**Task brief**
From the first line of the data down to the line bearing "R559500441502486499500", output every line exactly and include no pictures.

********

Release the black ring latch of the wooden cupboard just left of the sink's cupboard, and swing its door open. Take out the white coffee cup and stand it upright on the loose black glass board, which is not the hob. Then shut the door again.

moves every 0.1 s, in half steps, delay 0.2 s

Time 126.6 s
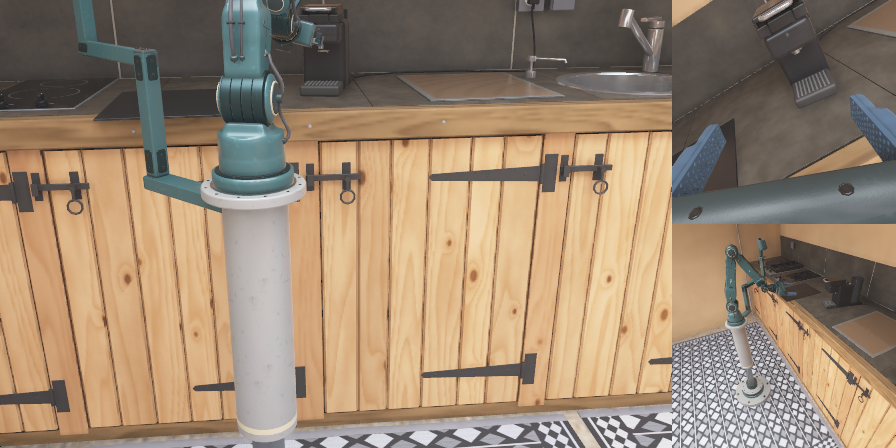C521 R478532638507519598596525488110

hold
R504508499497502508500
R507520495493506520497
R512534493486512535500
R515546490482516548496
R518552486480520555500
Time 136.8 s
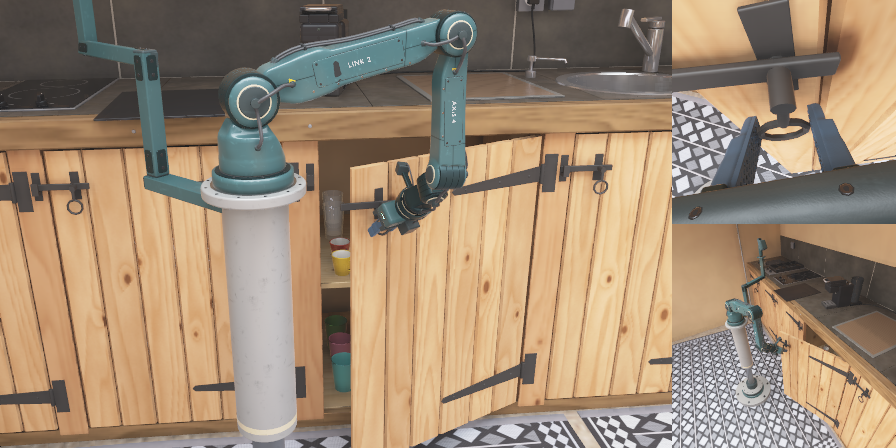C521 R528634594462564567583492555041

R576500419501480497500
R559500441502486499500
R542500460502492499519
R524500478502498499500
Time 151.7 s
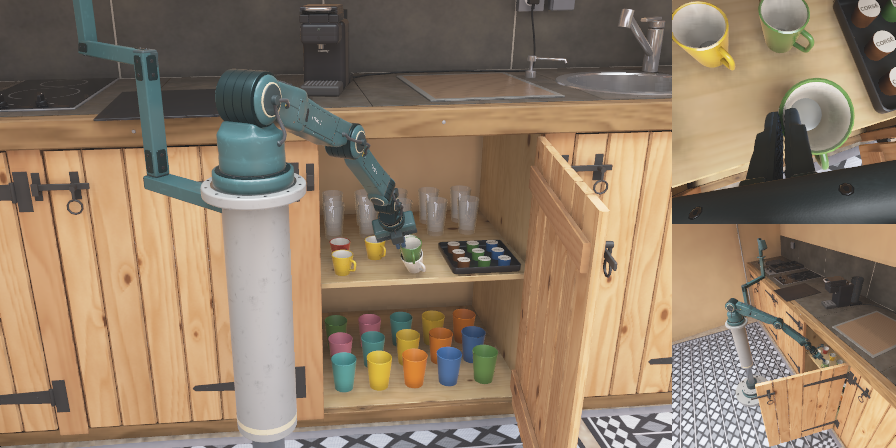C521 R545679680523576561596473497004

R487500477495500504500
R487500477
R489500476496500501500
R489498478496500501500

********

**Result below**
Release the black ring latch of the wooden cupboard just left of the sink's cupboard, and swing its door open. Take out the white coffee cup and stand it upright on the loose black glass board, which is not the hob. Then shut the door again.

moves every 0.1 s, in half steps, delay 0.2 s

Time 126.6 s
C521 R478532638507519598596525488110

hold
R504508499497502508500
R507520495493506520497
R512534493486512535500
R515546490482516548496
R518552486480520555500
Time 136.8 s
C521 R528634594462564567583492555041

R576500419501480497500
R559500441502486499500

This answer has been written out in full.